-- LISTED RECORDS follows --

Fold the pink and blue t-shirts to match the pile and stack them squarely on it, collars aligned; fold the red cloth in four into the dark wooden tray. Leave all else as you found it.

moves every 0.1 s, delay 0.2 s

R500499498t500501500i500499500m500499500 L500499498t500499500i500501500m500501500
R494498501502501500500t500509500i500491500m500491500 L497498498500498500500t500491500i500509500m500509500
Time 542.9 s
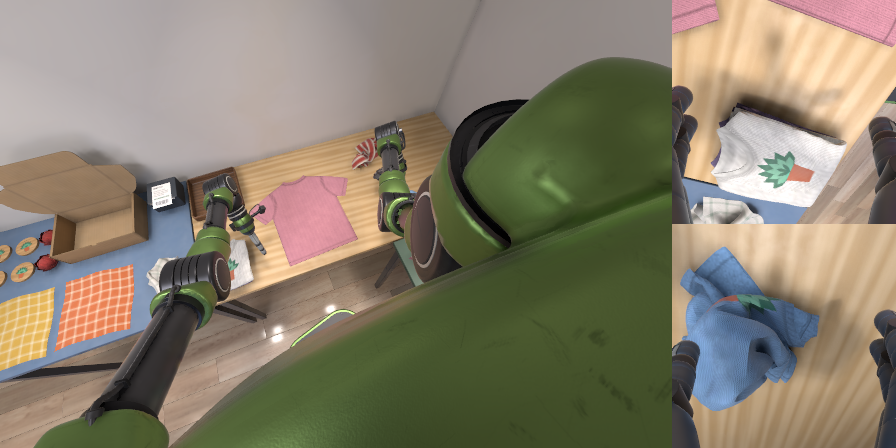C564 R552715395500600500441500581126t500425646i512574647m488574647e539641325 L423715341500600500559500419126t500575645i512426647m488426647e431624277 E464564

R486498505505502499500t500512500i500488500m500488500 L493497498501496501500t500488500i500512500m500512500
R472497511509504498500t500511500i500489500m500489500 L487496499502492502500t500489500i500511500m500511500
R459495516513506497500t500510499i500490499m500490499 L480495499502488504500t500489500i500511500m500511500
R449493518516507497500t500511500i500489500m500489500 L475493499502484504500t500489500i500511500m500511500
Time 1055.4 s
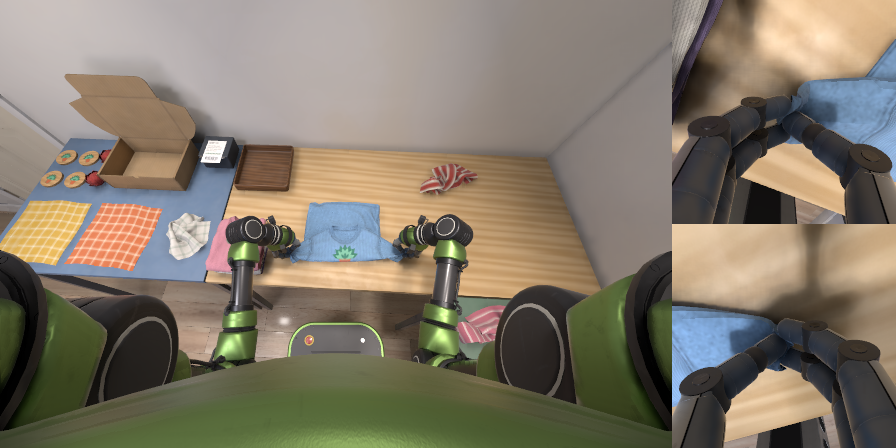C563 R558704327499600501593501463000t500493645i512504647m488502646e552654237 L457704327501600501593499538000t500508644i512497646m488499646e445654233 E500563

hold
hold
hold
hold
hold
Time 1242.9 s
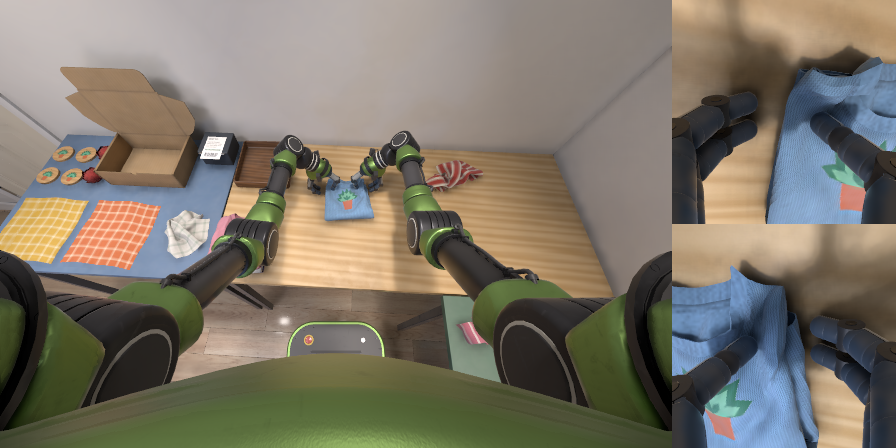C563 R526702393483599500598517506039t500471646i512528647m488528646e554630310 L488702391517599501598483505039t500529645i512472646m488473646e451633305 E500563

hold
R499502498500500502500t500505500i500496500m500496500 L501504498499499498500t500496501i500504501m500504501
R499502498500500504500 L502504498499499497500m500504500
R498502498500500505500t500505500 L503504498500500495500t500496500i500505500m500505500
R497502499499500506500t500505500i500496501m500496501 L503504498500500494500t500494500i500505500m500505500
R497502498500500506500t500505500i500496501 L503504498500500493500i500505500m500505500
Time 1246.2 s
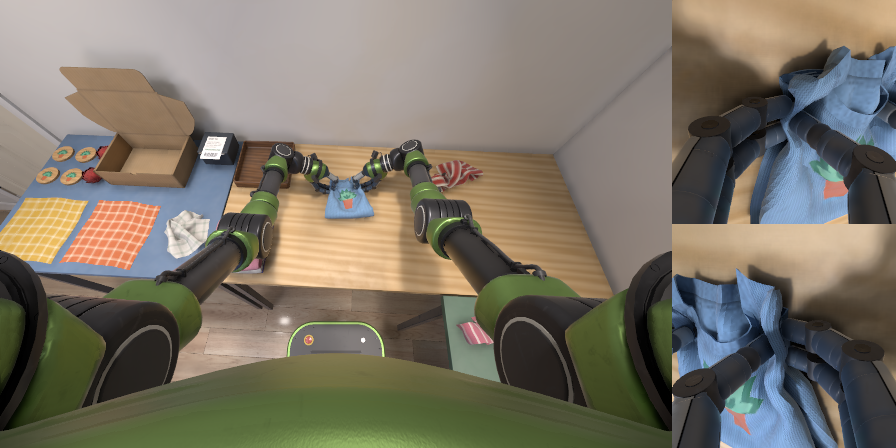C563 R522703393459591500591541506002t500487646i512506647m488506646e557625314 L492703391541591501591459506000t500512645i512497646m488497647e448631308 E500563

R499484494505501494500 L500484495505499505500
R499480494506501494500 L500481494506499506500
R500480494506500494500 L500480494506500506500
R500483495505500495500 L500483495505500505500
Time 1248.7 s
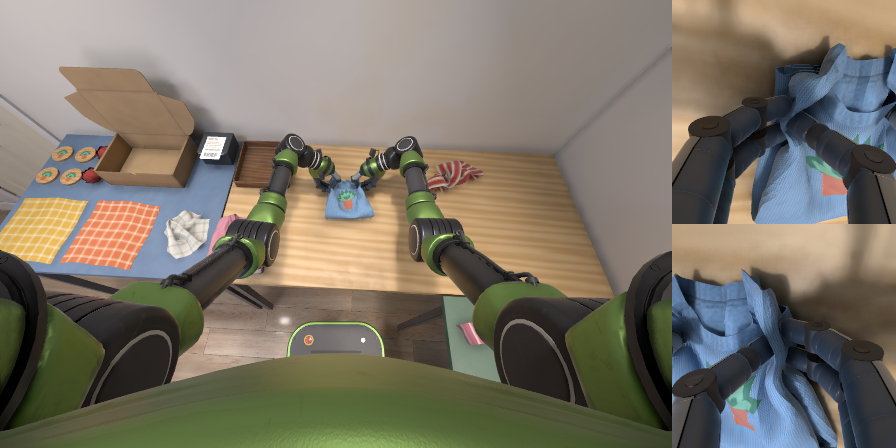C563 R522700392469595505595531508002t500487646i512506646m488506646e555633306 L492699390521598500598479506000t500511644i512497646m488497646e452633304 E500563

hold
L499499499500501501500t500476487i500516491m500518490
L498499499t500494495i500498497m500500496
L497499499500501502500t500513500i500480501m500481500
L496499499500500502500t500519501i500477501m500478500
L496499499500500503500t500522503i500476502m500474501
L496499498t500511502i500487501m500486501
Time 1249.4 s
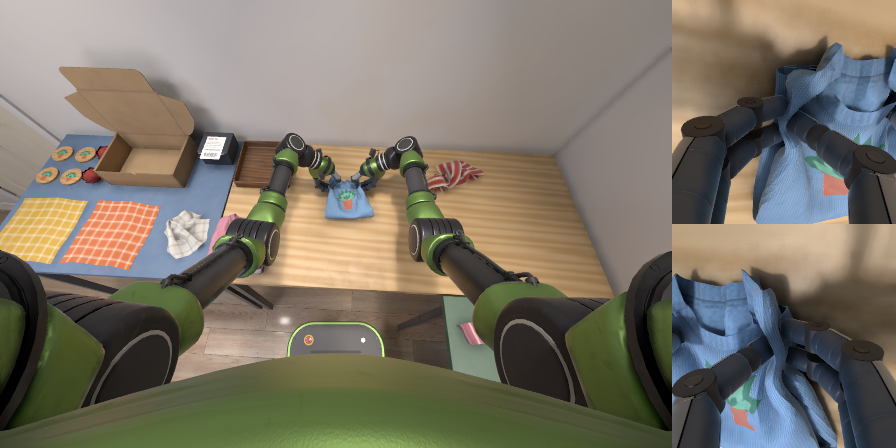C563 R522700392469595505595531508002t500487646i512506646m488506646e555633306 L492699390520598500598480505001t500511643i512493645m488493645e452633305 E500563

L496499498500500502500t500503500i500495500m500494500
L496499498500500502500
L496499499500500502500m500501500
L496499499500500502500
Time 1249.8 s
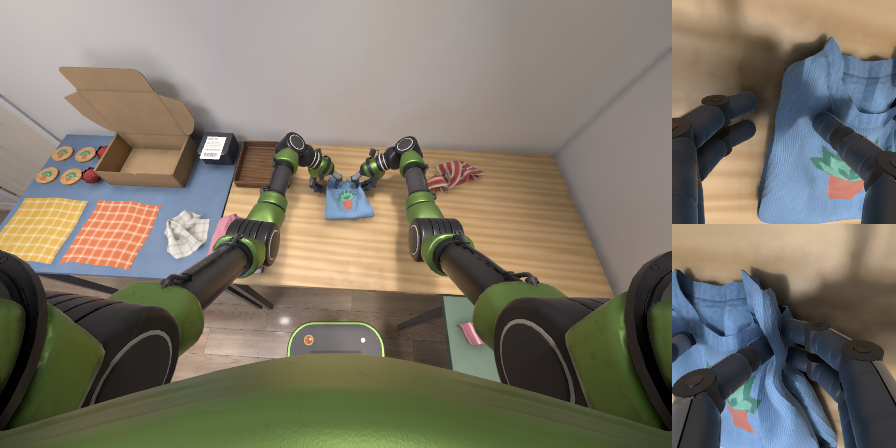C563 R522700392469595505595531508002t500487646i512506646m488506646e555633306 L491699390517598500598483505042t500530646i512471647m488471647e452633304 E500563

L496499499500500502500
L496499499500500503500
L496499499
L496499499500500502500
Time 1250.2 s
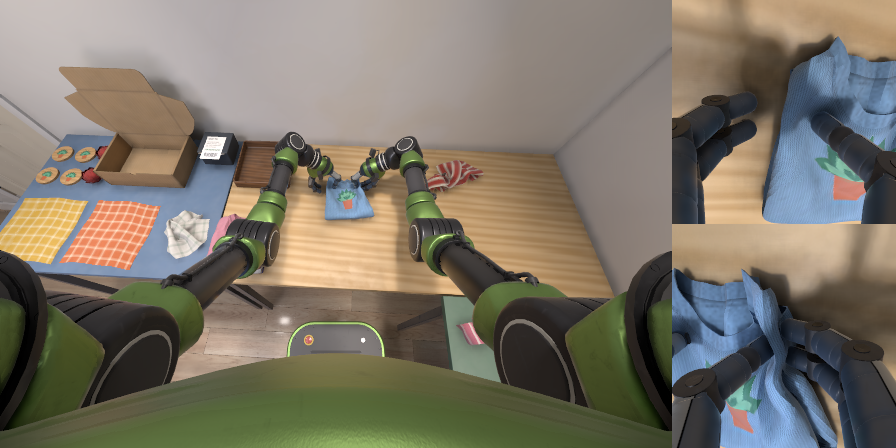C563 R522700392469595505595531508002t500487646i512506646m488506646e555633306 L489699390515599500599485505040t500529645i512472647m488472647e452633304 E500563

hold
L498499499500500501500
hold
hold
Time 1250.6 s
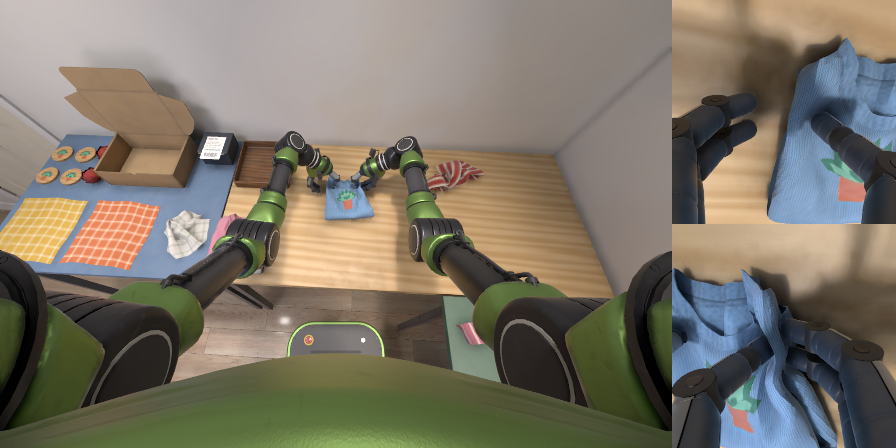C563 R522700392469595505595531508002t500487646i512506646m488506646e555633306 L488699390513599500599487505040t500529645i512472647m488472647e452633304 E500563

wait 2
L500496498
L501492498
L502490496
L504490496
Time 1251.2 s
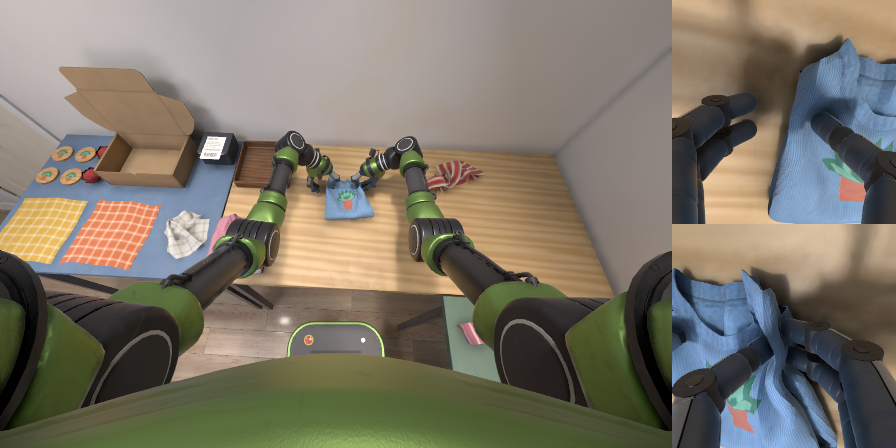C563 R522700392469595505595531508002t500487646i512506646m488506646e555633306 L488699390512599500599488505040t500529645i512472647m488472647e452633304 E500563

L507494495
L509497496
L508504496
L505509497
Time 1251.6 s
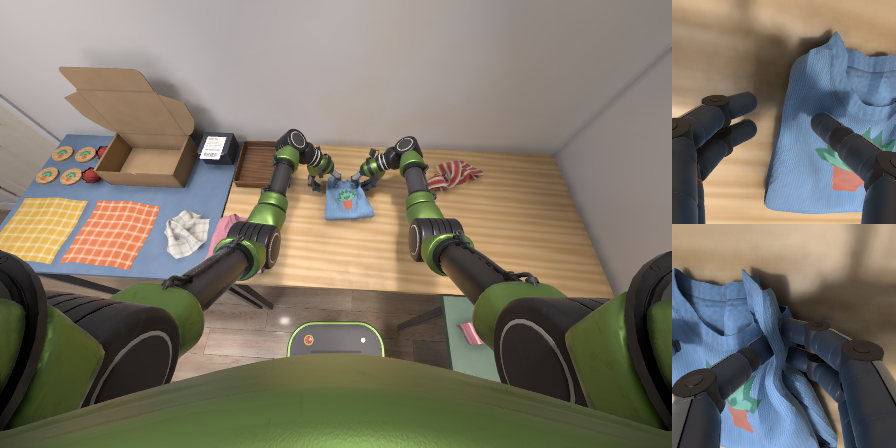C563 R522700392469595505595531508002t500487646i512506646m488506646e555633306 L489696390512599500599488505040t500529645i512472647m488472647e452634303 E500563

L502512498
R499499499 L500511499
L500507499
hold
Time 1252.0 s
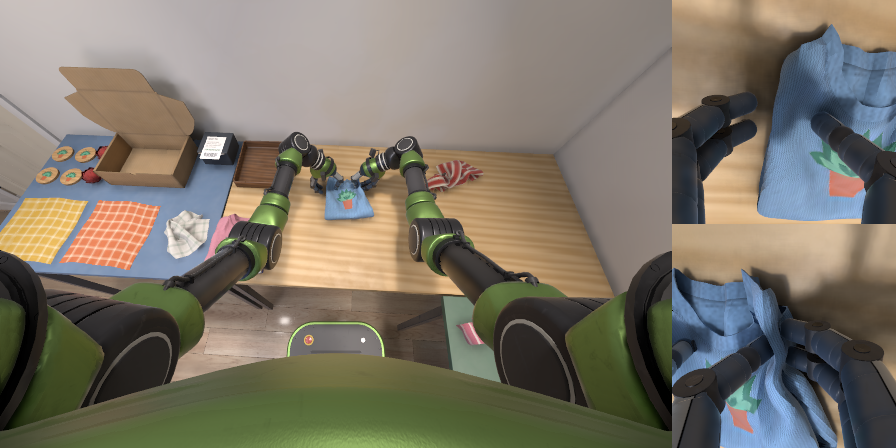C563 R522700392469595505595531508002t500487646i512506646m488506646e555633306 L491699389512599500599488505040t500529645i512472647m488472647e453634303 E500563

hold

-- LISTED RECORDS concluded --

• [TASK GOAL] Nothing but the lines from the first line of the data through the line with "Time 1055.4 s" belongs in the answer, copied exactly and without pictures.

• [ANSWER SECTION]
Fold the pink and blue t-shirts to match the pile and stack them squarely on it, collars aligned; fold the red cloth in four into the dark wooden tray. Leave all else as you found it.

moves every 0.1 s, delay 0.2 s

R500499498t500501500i500499500m500499500 L500499498t500499500i500501500m500501500
R494498501502501500500t500509500i500491500m500491500 L497498498500498500500t500491500i500509500m500509500
Time 542.9 s
C564 R552715395500600500441500581126t500425646i512574647m488574647e539641325 L423715341500600500559500419126t500575645i512426647m488426647e431624277 E464564

R486498505505502499500t500512500i500488500m500488500 L493497498501496501500t500488500i500512500m500512500
R472497511509504498500t500511500i500489500m500489500 L487496499502492502500t500489500i500511500m500511500
R459495516513506497500t500510499i500490499m500490499 L480495499502488504500t500489500i500511500m500511500
R449493518516507497500t500511500i500489500m500489500 L475493499502484504500t500489500i500511500m500511500
Time 1055.4 s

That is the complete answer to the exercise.